Incorporate multiple popular parallelism dimensions of distributed training, including DP (Data Parallelism), SDP (Sharded Data Parallelism, support ZeRO-1, ZeRO-2 and ZeRO-3), PP (Pipeline Parallelism, support both GPipe & Pipedream-flush / 1F1B-flush), TP (Tensor Parallelism), SP (Sequence Parallelism, support Megatron-SP and Deepspeed-Ulysses). Also incorporate CKPT (Activation Checkpointing) as a special parallelism dimension.
Galvatron's approach to hybrid parallelism represents a significant advancement in distributed training optimization. Rather than applying a one-size-fits-all strategy, the system enables layer-wise parallelization, allowing each transformer layer to utilize an independent combination of parallel strategies. This granular approach ensures optimal resource utilization by adapting to the specific computational and memory requirements of each layer.
The system dynamically combines multiple parallelism types, carefully considering the trade-offs between computation, memory usage, and communication overhead. This hybrid approach is particularly powerful when dealing with complex model architectures, where different layers may benefit from different parallelization strategies.
The heart of Galvatron's efficiency lies in its sophisticated optimization engine. Through careful cost modeling, the system accurately estimates computation requirements, predicts memory usage patterns, and models communication overhead for different parallelization strategies. This comprehensive modeling enables intelligent decision-making in strategy selection.
The optimization process employs advanced search algorithms with dynamic programming that consider multiple objectives simultaneously, including memory efficiency and communication costs. The system automatically adapts to hardware constraints while ensuring optimal performance.

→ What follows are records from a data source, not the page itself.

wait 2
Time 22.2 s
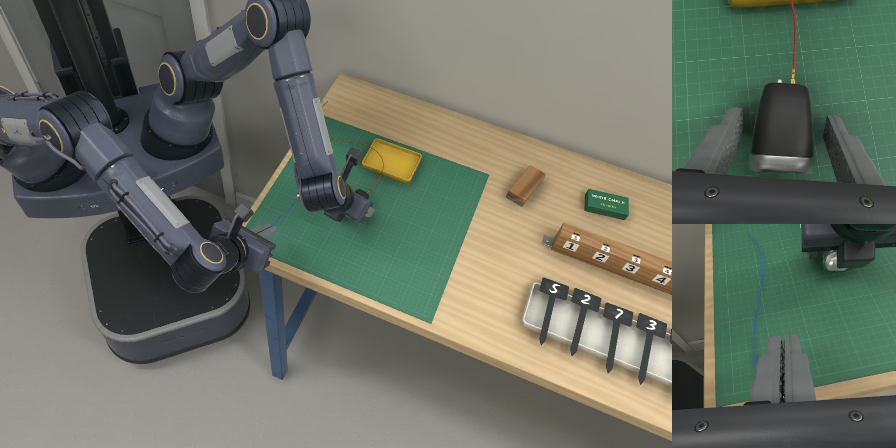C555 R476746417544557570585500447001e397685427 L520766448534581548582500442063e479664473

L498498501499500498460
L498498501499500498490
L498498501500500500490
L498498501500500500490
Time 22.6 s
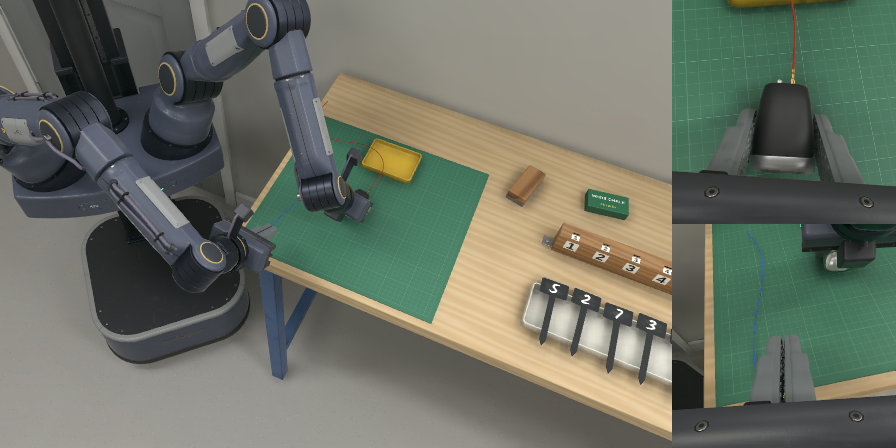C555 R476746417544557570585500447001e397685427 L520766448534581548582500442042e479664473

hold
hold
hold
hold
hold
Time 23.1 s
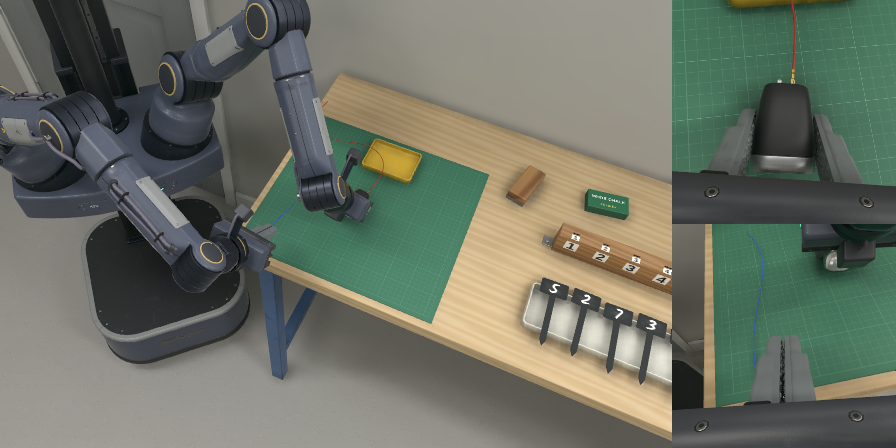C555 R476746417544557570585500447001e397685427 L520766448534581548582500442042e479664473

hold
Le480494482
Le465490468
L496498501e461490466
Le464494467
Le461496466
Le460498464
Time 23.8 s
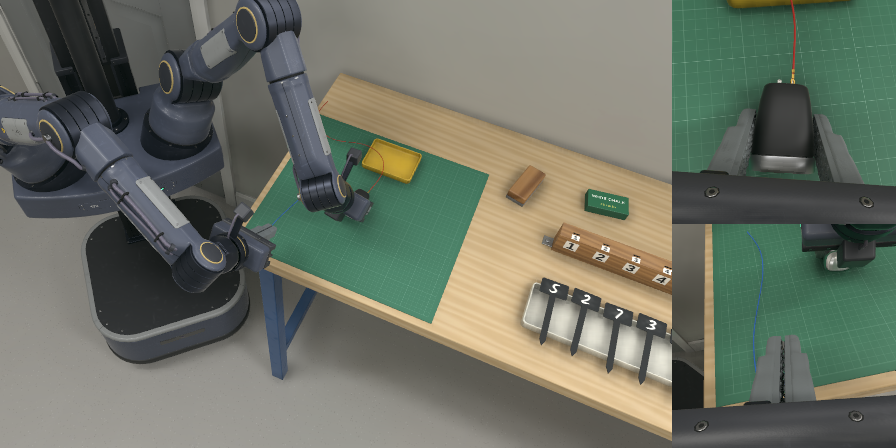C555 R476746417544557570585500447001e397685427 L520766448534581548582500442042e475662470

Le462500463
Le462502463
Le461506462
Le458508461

Galvatron's versatility extends across the entire spectrum of Transformer architectures. In the realm of language models, it excels at handling everything from traditional BERT-style encoders and GPT decoders to complex T5-style encoder-decoder models. For Large Language Models (LLMs), the system provides specialized optimizations that enable efficient training of models with trillions of parameters, carefully managing memory and computational resources.
The system's capabilities extend beyond language models to vision transformers. Galvatron maintains its efficiency while adapting to the unique requirements of each architecture. In the future, Galvatron will also support multi-modal architectures.

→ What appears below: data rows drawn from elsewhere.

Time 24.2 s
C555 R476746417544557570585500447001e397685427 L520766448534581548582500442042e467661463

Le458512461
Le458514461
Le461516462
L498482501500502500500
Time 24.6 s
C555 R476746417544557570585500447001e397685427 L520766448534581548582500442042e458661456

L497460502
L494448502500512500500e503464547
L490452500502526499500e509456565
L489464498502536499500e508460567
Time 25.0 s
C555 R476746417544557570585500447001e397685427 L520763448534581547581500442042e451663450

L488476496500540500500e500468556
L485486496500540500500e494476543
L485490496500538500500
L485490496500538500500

Despite its sophisticated underlying technology, Galvatron prioritizes user accessibility. Users can begin training with minimal code changes, supported by comprehensive documentation and practical examples. The system also offers seamless integration with dataloader of popular framework , alongside robust checkpoint management capabilities, making it a practical choice for both research and production environments.
Galvatron's architecture consists of three tightly integrated core modules that work together to deliver efficient distributed training:
The Profiler serves as the foundation of the system, conducting comprehensive analysis of both hardware capabilities and model characteristics. On the hardware side, it measures inter-device communication bandwidth and computational throughput of each device. For model profiling, it analyzes computation patterns, memory requirements, and communication needs of different model components. This detailed profiling information forms the basis for intelligent strategy decisions.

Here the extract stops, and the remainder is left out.